Intuition for Prediction Under Bregman Loss

Elements of the Bregman family of loss functions, denoted $B(y, \hat{y})$, take the form:
$$B(y, \hat{y}) = \phi(y) - \phi(\hat{y}) - \phi'(\hat{y}) (y-\hat{y})$$ where $\phi: \mathcal{Y} \rightarrow R$ is any strictly convex function, and $\mathcal{Y}$ is the support of $Y$.

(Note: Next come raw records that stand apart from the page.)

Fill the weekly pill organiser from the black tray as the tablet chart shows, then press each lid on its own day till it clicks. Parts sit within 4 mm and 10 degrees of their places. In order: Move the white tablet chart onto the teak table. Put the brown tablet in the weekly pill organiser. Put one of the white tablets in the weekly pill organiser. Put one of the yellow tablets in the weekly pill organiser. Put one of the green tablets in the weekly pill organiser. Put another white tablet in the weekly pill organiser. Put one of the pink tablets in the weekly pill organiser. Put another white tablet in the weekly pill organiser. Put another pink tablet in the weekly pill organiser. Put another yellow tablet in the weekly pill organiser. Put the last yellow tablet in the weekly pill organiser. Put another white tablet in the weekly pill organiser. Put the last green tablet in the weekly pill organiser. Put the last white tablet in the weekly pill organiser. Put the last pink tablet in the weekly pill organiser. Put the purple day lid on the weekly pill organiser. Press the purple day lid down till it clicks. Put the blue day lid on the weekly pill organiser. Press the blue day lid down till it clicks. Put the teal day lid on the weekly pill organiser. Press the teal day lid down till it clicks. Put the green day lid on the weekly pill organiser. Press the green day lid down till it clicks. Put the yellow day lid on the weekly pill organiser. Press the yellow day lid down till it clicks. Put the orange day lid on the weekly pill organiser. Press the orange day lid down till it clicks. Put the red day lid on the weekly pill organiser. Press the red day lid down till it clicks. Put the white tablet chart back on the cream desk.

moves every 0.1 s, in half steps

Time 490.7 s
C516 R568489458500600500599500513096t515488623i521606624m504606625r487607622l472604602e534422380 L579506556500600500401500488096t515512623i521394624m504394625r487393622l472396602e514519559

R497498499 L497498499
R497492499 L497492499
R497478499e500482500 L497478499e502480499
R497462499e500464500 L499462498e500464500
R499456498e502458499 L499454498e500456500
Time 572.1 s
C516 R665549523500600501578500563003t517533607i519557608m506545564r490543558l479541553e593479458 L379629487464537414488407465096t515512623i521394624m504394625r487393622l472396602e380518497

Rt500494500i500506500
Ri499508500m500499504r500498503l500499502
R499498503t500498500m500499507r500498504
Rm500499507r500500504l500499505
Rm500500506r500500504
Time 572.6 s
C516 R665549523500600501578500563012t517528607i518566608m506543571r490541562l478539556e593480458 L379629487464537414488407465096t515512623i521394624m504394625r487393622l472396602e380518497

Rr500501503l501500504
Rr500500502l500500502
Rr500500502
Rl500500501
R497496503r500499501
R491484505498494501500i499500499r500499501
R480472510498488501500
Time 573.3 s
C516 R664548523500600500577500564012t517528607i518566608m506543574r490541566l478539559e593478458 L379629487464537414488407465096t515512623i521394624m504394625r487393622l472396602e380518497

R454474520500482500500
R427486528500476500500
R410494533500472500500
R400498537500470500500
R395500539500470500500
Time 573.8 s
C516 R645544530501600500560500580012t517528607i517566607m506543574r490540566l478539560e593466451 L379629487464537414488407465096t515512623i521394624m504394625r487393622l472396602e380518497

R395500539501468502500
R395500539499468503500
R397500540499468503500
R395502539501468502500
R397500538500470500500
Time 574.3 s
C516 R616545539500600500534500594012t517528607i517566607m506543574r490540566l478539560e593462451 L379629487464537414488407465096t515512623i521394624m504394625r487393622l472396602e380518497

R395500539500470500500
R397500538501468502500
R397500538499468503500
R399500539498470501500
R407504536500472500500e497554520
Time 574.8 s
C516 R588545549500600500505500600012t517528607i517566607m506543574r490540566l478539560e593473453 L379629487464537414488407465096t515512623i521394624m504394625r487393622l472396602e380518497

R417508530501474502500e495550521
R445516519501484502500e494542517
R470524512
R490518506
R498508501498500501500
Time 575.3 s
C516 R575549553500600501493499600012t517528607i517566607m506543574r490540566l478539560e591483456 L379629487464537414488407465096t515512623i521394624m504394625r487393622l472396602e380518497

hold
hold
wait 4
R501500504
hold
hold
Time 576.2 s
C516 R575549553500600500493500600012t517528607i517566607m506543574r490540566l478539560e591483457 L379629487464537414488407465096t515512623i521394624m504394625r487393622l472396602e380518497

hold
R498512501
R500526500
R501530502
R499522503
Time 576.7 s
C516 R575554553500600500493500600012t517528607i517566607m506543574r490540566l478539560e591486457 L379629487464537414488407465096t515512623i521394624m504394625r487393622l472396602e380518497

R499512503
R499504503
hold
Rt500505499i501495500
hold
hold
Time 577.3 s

Several readers have asked for intuition for equivalence between the predictive optimality of $E[y|\mathcal{F}]$ and Bregman loss function $B(y, \hat{y})$.  The simplest answers come from the proof itself, which is straightforward.

First consider $B(y, \hat{y}) \Rightarrow E[y|\mathcal{F}]$.  The derivative of expected Bregman loss with respect to $\hat{y}$ is
$$\frac{\partial}{\partial \hat{y}} E[B(y, \hat{y})] = \frac{\partial}{\partial \hat{y}} \int B(y,\hat{y}) \;f(y|\mathcal{F}) \; dy$$
$$=  \int \frac{\partial}{\partial \hat{y}} \left ( \phi(y) - \phi(\hat{y}) - \phi'(\hat{y}) (y-\hat{y}) \right ) \; f(y|\mathcal{F}) \; dy$$
$$=  \int (-\phi'(\hat{y}) - \phi''(\hat{y}) (y-\hat{y}) + \phi'(\hat{y})) \; f(y|\mathcal{F}) \; dy$$
$$= -\phi''(\hat{y}) \left( E[y|\mathcal{F}] - \hat{y} \right).$$
Hence the first order condition is
$$-\phi''(\hat{y}) \left(E[y|\mathcal{F}] - \hat{y} \right) = 0,$$
so the optimal forecast is the conditional mean, $E[y|\mathcal{F}]$.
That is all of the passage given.